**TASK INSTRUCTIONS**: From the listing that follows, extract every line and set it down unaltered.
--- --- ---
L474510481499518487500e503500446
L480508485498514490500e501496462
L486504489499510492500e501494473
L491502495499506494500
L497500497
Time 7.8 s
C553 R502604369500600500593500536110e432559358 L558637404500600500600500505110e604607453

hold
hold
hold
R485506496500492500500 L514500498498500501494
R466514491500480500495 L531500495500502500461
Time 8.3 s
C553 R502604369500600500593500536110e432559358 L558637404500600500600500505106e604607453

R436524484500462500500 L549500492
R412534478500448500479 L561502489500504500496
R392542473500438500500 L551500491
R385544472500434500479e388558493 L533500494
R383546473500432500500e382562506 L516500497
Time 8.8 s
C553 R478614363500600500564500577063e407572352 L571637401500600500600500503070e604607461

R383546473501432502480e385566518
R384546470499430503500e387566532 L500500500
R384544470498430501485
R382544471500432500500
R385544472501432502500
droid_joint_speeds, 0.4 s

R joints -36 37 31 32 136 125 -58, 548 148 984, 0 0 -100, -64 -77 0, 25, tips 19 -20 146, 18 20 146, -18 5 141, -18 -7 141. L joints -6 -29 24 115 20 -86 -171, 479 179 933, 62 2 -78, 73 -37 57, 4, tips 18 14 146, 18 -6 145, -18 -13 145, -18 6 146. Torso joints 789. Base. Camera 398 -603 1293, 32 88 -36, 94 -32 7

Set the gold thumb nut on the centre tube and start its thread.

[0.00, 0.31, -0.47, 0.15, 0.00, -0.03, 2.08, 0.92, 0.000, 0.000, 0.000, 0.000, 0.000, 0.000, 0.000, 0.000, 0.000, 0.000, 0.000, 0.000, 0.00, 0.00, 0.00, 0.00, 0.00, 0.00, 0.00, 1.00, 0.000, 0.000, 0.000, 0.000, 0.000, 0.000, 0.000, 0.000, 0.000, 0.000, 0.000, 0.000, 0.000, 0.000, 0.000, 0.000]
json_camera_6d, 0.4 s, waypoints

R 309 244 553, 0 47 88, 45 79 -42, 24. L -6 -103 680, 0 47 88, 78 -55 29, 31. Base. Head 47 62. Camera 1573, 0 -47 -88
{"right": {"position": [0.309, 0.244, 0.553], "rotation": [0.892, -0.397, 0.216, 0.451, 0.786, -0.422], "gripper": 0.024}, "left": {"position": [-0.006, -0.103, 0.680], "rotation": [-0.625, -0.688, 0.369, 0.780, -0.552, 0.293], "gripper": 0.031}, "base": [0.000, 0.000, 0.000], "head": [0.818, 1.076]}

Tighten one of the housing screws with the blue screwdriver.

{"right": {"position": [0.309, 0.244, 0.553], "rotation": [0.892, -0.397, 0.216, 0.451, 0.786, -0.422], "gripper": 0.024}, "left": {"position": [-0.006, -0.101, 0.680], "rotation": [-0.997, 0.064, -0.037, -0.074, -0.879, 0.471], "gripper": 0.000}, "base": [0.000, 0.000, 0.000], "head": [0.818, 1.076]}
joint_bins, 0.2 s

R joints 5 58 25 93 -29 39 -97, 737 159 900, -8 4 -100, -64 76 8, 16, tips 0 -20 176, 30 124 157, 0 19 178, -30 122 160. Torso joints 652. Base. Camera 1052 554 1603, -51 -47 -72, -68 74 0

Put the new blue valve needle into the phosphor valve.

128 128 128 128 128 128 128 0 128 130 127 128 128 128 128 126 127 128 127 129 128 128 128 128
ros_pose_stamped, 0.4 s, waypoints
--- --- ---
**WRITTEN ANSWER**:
L474510481499518487500e503500446
L480508485498514490500e501496462
L486504489499510492500e501494473
L491502495499506494500
L497500497
Time 7.8 s
C553 R502604369500600500593500536110e432559358 L558637404500600500600500505110e604607453

hold
hold
hold
R485506496500492500500 L514500498498500501494
R466514491500480500495 L531500495500502500461
Time 8.3 s
C553 R502604369500600500593500536110e432559358 L558637404500600500600500505106e604607453

R436524484500462500500 L549500492
R412534478500448500479 L561502489500504500496
R392542473500438500500 L551500491
R385544472500434500479e388558493 L533500494
R383546473500432500500e382562506 L516500497
Time 8.8 s
C553 R478614363500600500564500577063e407572352 L571637401500600500600500503070e604607461

R383546473501432502480e385566518
R384546470499430503500e387566532 L500500500
R384544470498430501485
R382544471500432500500
R385544472501432502500
droid_joint_speeds, 0.4 s

R joints -36 37 31 32 136 125 -58, 548 148 984, 0 0 -100, -64 -77 0, 25, tips 19 -20 146, 18 20 146, -18 5 141, -18 -7 141. L joints -6 -29 24 115 20 -86 -171, 479 179 933, 62 2 -78, 73 -37 57, 4, tips 18 14 146, 18 -6 145, -18 -13 145, -18 6 146. Torso joints 789. Base. Camera 398 -603 1293, 32 88 -36, 94 -32 7

Set the gold thumb nut on the centre tube and start its thread.

[0.00, 0.31, -0.47, 0.15, 0.00, -0.03, 2.08, 0.92, 0.000, 0.000, 0.000, 0.000, 0.000, 0.000, 0.000, 0.000, 0.000, 0.000, 0.000, 0.000, 0.00, 0.00, 0.00, 0.00, 0.00, 0.00, 0.00, 1.00, 0.000, 0.000, 0.000, 0.000, 0.000, 0.000, 0.000, 0.000, 0.000, 0.000, 0.000, 0.000, 0.000, 0.000, 0.000, 0.000]
json_camera_6d, 0.4 s, waypoints

R 309 244 553, 0 47 88, 45 79 -42, 24. L -6 -103 680, 0 47 88, 78 -55 29, 31. Base. Head 47 62. Camera 1573, 0 -47 -88
{"right": {"position": [0.309, 0.244, 0.553], "rotation": [0.892, -0.397, 0.216, 0.451, 0.786, -0.422], "gripper": 0.024}, "left": {"position": [-0.006, -0.103, 0.680], "rotation": [-0.625, -0.688, 0.369, 0.780, -0.552, 0.293], "gripper": 0.031}, "base": [0.000, 0.000, 0.000], "head": [0.818, 1.076]}

Tighten one of the housing screws with the blue screwdriver.

{"right": {"position": [0.309, 0.244, 0.553], "rotation": [0.892, -0.397, 0.216, 0.451, 0.786, -0.422], "gripper": 0.024}, "left": {"position": [-0.006, -0.101, 0.680], "rotation": [-0.997, 0.064, -0.037, -0.074, -0.879, 0.471], "gripper": 0.000}, "base": [0.000, 0.000, 0.000], "head": [0.818, 1.076]}
joint_bins, 0.2 s

R joints 5 58 25 93 -29 39 -97, 737 159 900, -8 4 -100, -64 76 8, 16, tips 0 -20 176, 30 124 157, 0 19 178, -30 122 160. Torso joints 652. Base. Camera 1052 554 1603, -51 -47 -72, -68 74 0

Put the new blue valve needle into the phosphor valve.

128 128 128 128 128 128 128 0 128 130 127 128 128 128 128 126 127 128 127 129 128 128 128 128
ros_pose_stamped, 0.4 s, waypoints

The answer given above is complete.